00:00 Divorcer prend en moyenne autour de 21 mois aujourd'hui. Comment vous faites pour réduire ce délai-là ?
00:05 Comment est-ce que votre plan permet, sur quelque chose d'aussi fondamental, qui touche beaucoup de gens en France, de réduire les délais ?
00:12 — Non seulement ça prend 21 mois en moyenne, M. Zutek, c'est parfois beaucoup plus long, mais parfois, dans ces contentieux qui touchent à l'intime,
00:21 le justiciable ne voit même pas son juge. Comment vous voulez, dans ces conditions, qu'il respecte la justice qui, à ses yeux, est totalement désincarnée ?
00:30 Comment on fait ? On va vers l'amiable. Et l'amiable, ça permet d'aller vers de la conciliation. Je suis allé aux Pays-Bas. Je suis allé voir ce qui se passait
00:42 en Allemagne et au Québec. L'amiable permet de réduire drastiquement les délais. Ce que disent les Français, vous avez raison, c'est « justice, c'est trop lente,
00:53 elle est désincarnée, elle est trop complexe ». Aux Pays-Bas, ils ont deux fois plus de contentieux, deux fois plus. Ils le règlent en deux fois moins de temps.
01:00 Et mon objectif d'ici 2027, c'est de réduire les délais par deux. — Diviser par deux. Mais l'amiable, ça veut dire quoi ?
01:06 — Oui, c'est ça. Ça se passe comment ? — Je vais vous expliquer. Aujourd'hui, vous êtes dans le contentieux. On a la culture de la castagne judiciaire.
01:13 L'amiable, vous mettez autour d'une table avec un magistrat qui vous amène vers la conciliation. Ça va beaucoup plus vite. Vous voulez que je prenne un exemple ?
01:21 — Bah oui. — Très vite. En sortant de ce plateau, je tombe et je dis « c'est Maxime Suitec qui m'a fait tomber ». Naturellement, aucune intention...
01:31 — Il en est capable. — Il en est capable ? — Cessez tout de suite Roselyne Bachelot. — Aucune intention de me faire du mal. On est sur du civil.
01:39 Qu'est-ce qui se passe aujourd'hui ? Je vais aller très vite. Aujourd'hui, je prends un avocat. Il vous assigne. Vous prenez un avocat.
01:46 Là, ils échangent des conclusions. Ils demandent un renvoi. Allez au café du commerce et demandez au justicial comment ils reçoivent les renvois
01:53 demandés par les avocats. Ça prend 2 ans pour que l'on ait une mise en état et seulement ensuite la phase de jugement. Moi, je souhaite que nous soyons
02:03 tous les deux face à face avec nos avocats face à un juge qui va dire « M. Suitec est responsable » ou « il ne l'est pas ». Si vous n'êtes pas responsable,
02:12 c'est fini.
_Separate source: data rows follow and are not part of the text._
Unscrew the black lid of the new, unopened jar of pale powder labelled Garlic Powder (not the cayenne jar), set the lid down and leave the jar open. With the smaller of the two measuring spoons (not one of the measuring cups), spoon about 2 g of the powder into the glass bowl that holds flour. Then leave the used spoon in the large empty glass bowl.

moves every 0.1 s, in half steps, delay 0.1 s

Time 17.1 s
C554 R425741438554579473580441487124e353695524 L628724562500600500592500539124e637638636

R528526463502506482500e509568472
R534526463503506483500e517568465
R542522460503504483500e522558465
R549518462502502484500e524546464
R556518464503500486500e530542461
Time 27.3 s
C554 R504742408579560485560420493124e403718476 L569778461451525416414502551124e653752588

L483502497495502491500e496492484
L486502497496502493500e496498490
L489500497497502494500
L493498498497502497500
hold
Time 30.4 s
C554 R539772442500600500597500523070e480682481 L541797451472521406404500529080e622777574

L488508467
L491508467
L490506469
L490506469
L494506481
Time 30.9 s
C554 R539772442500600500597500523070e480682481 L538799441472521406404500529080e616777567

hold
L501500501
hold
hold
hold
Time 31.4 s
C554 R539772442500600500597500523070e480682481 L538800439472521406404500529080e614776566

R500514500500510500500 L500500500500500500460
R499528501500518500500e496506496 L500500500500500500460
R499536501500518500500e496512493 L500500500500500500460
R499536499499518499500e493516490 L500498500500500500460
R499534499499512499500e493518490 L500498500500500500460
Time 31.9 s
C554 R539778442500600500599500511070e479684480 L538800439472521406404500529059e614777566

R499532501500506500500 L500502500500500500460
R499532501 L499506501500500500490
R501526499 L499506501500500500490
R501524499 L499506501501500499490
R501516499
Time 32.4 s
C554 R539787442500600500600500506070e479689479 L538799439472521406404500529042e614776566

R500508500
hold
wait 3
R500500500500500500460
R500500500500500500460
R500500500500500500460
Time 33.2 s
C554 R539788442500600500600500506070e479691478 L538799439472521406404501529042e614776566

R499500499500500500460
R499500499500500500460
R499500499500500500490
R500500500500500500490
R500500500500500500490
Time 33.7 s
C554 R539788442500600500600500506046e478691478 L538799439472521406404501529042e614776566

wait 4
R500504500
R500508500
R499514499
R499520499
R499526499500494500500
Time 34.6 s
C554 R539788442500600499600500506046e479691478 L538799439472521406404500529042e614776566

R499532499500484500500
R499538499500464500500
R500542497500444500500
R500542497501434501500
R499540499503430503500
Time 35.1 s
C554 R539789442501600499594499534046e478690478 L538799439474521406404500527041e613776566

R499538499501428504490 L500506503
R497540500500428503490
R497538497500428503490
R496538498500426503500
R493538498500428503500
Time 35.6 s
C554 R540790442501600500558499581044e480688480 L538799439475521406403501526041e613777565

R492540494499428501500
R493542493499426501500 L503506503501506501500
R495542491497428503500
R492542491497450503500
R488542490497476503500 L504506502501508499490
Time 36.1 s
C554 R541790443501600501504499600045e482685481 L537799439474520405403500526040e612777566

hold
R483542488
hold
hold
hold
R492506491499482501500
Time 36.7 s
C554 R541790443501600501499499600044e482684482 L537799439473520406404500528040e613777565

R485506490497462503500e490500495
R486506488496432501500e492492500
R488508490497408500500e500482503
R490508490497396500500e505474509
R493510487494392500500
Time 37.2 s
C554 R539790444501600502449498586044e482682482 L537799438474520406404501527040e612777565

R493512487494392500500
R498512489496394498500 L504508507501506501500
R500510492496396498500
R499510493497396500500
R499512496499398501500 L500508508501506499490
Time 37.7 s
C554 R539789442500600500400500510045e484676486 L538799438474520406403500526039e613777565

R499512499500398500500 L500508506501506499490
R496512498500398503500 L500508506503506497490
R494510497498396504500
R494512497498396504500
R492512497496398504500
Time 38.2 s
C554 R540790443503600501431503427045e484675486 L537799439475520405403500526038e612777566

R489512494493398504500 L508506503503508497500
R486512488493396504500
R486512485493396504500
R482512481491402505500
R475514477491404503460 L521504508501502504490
Si vous l'êtes, alors on va transiger. Parce que vous, dans le système actuel, vous avez tout intérêt à ce que ça dure très longtemps.
02:20 Dans le système que je veux mettre en place, l'amiable, vous avez tout intérêt. Si votre responsabilité est reconnue, vous avez tout intérêt à ce qu'on finisse très vite.
02:29 Et au Québec, par exemple, on a là aussi drastiquement réduit les délais. Je peux vous dire un dernier mot là-dessus. L'amiable, c'est au Québec, aux Pays-Bas,
02:41 en Allemagne, 80 % de notre contentieux. Et chez nous, aujourd'hui, c'est 1 % de notre contentieux.
02:47 – C'est pas une justice au rabais, une justice expéditive. – Mais pardon, elle a plusieurs avantages. D'abord, elle recentre le juge sur son cœur de métier, dire le droit.
02:56 – Trancher. – En l'occurrence, dans mon exemple, la responsabilité. Deuxièmement, vous et moi, si nous participons à la décision de justice, vous ne pensez pas
03:04 qu'on l'accepte mieux ? Plutôt que de voir un juge que dans deux ans, si nous le voyons, parce qu'il se peut que nos avocats voient le juge, mais que nous,
03:13 nous soyons privés de juge, donc justice désincarnée. Donc on donne aux gens, si vous voulez, la possibilité d'intervenir dans les décisions qui les concernent.